Metro spokeswoman Lisa Farbstein said that Connaughton told Metro's Chief of Staff on Wednesday that he was "considering an agreement" that would facilitate the Commonwealth of Virginia meeting its funding commitment and that information was passed to Board members Thursday morning. "However the timing of when this would occur was unclear," she said.
"After today's Metro Board meeting, Mr. Connaughton was at Metro Headquarters and explained to Virginia's Metro Board representatives that he would commit to the funding with no strings attached provided he had an understanding that there would be dialog at NVTC towards State representation on the Metro Board," Farbstein said.

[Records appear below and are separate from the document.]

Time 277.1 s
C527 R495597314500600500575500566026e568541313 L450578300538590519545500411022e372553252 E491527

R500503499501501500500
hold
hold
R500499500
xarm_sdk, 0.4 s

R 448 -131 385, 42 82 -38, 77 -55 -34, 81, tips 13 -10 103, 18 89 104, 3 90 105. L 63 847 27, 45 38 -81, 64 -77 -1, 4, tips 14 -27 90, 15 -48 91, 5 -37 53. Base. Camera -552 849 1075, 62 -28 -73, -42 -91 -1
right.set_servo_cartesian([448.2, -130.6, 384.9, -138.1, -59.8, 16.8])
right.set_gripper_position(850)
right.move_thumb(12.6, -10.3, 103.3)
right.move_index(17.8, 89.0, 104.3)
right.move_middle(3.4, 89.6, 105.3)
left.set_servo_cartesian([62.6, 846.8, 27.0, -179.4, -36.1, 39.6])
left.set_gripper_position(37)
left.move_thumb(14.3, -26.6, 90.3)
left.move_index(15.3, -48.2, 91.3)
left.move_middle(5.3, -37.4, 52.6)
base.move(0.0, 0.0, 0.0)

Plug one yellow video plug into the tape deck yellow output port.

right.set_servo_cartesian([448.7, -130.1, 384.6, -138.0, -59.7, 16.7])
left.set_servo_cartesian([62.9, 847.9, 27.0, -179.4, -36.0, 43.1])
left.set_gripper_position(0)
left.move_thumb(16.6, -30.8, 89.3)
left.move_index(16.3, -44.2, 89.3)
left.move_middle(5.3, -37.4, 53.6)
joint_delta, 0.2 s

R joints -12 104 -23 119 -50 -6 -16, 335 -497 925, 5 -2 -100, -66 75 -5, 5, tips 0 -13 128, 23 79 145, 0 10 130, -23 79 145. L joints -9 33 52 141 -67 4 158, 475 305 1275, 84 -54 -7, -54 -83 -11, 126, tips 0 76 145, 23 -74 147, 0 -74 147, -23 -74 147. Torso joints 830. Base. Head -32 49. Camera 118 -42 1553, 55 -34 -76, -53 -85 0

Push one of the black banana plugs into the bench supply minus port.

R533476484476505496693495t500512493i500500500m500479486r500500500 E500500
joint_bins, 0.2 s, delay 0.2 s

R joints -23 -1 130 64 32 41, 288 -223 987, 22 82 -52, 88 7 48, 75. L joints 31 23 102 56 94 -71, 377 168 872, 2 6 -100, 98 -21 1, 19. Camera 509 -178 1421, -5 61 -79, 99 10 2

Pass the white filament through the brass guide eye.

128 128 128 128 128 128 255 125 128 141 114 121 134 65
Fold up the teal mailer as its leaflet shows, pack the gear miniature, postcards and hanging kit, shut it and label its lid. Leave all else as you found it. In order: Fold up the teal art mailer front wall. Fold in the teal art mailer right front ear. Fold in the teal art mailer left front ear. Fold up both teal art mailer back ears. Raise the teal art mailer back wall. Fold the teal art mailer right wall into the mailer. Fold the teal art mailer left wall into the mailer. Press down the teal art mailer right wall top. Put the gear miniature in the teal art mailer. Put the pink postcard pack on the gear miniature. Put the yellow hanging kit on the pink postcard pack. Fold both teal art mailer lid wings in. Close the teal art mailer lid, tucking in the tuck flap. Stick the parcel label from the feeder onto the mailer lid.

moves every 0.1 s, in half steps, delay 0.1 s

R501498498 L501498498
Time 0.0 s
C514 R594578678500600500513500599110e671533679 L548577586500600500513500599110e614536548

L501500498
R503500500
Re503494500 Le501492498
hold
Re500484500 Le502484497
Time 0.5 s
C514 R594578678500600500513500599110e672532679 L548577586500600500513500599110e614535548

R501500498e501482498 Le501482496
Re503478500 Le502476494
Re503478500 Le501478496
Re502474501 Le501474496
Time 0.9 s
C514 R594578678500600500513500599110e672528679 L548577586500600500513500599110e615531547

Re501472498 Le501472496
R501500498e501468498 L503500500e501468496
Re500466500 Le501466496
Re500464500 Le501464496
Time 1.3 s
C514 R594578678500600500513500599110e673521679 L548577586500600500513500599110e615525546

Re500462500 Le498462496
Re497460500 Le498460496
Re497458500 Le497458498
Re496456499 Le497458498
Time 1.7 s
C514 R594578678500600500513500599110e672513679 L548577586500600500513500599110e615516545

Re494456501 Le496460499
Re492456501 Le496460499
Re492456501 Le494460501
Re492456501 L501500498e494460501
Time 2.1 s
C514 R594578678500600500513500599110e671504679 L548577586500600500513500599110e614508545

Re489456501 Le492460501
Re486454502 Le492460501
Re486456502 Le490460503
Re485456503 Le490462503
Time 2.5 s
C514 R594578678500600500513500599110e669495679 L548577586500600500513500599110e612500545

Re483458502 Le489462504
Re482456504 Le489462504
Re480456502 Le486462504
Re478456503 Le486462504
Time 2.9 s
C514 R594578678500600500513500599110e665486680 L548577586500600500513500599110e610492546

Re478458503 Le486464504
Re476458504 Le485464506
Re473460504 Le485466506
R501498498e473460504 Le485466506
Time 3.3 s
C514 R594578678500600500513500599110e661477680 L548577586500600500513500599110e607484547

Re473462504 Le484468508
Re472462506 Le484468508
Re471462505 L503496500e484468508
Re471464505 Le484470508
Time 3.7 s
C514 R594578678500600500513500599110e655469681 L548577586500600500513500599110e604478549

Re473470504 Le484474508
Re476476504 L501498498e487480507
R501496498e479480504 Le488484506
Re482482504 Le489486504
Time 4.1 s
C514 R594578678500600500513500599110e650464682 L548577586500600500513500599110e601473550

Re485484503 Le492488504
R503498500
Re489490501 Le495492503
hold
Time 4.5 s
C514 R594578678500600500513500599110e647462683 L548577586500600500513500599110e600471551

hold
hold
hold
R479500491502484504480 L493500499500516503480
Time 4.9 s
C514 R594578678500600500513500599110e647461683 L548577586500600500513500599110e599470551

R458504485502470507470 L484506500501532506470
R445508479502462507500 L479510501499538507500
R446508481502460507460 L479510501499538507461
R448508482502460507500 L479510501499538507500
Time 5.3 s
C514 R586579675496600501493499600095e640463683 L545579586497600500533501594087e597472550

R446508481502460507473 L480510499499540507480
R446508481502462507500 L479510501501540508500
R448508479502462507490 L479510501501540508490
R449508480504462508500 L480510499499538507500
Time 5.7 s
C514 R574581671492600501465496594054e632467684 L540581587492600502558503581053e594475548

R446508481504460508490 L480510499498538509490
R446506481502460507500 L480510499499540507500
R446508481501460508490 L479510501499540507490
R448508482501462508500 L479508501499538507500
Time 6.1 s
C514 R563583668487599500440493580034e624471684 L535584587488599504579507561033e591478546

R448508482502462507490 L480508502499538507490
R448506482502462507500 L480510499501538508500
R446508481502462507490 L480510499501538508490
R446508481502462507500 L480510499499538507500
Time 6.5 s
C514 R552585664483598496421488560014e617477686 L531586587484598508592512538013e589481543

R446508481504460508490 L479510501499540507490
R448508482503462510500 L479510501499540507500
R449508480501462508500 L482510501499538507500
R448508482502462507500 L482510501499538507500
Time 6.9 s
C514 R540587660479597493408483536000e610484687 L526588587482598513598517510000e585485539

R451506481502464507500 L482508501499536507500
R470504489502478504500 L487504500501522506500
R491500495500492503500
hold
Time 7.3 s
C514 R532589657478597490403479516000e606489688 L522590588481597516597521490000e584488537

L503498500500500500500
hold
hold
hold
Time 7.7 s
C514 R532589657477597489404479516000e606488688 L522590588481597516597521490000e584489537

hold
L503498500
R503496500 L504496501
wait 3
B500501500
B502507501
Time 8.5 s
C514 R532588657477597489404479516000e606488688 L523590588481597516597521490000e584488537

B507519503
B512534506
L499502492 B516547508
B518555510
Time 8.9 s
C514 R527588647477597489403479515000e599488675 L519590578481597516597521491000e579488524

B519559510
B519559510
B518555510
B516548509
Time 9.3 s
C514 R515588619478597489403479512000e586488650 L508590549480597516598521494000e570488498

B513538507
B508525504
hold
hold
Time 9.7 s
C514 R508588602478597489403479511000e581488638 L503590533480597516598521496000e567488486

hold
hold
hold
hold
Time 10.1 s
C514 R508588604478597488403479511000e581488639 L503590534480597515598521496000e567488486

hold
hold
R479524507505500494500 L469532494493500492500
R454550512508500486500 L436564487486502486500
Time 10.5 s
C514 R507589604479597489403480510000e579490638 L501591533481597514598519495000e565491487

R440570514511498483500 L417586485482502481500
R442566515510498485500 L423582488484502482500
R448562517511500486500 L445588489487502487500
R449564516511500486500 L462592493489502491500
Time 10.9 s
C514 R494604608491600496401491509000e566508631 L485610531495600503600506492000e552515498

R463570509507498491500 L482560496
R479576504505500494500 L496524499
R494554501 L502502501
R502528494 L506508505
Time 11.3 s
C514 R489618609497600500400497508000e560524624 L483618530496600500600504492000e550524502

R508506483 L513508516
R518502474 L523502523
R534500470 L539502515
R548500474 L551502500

In a shift that could provide new conveniences for Metro riders, the board approved licenses that would allow retailers to place DVD rental machines and trolley tour ticket booths at 13 Metro stations, a first for the transit agency.
The licenses will allow NCR/Blockbuster to put DVD machines at Gallery Place, Metro Center and Pentagon City.
Movie Solution will place DVD rental machines at 10 stations: Farragut North, Farragut West, Foggy Bottom, L'Enfant Plaza, Metro Center, Union Station, Bethesda, New Carrollton, Shady Grove and Rosslyn. Old Town Trolley Tours will place ticket sales and information booths at both entrances of Smithsonian Station. The equipment will be installed between the fall and the beginning of next year, said Nat Bottigheimer, Metro's director of planning and joint development.
The licenses are projected to raise nearly $1 million over eight years. "This is the first time Metro has had a direct contract with a retail vendor in stations," said Steven E. Goldin, Metro's director of real estate. Board members expressed interest in expanding the retail presence, and Goldin said Metro would explore creating a master license to allow one vendor to manage the retail activity of smaller businesses.
Metro has made it clear that it does not want food in the stations, which Goldin said is "a significant limitation" for retailers. Metro also does not want retail traffic to become an obstruction for commuters. "The irony is, as a vendor, you want traffic. . . . It's a delicate balance," he said.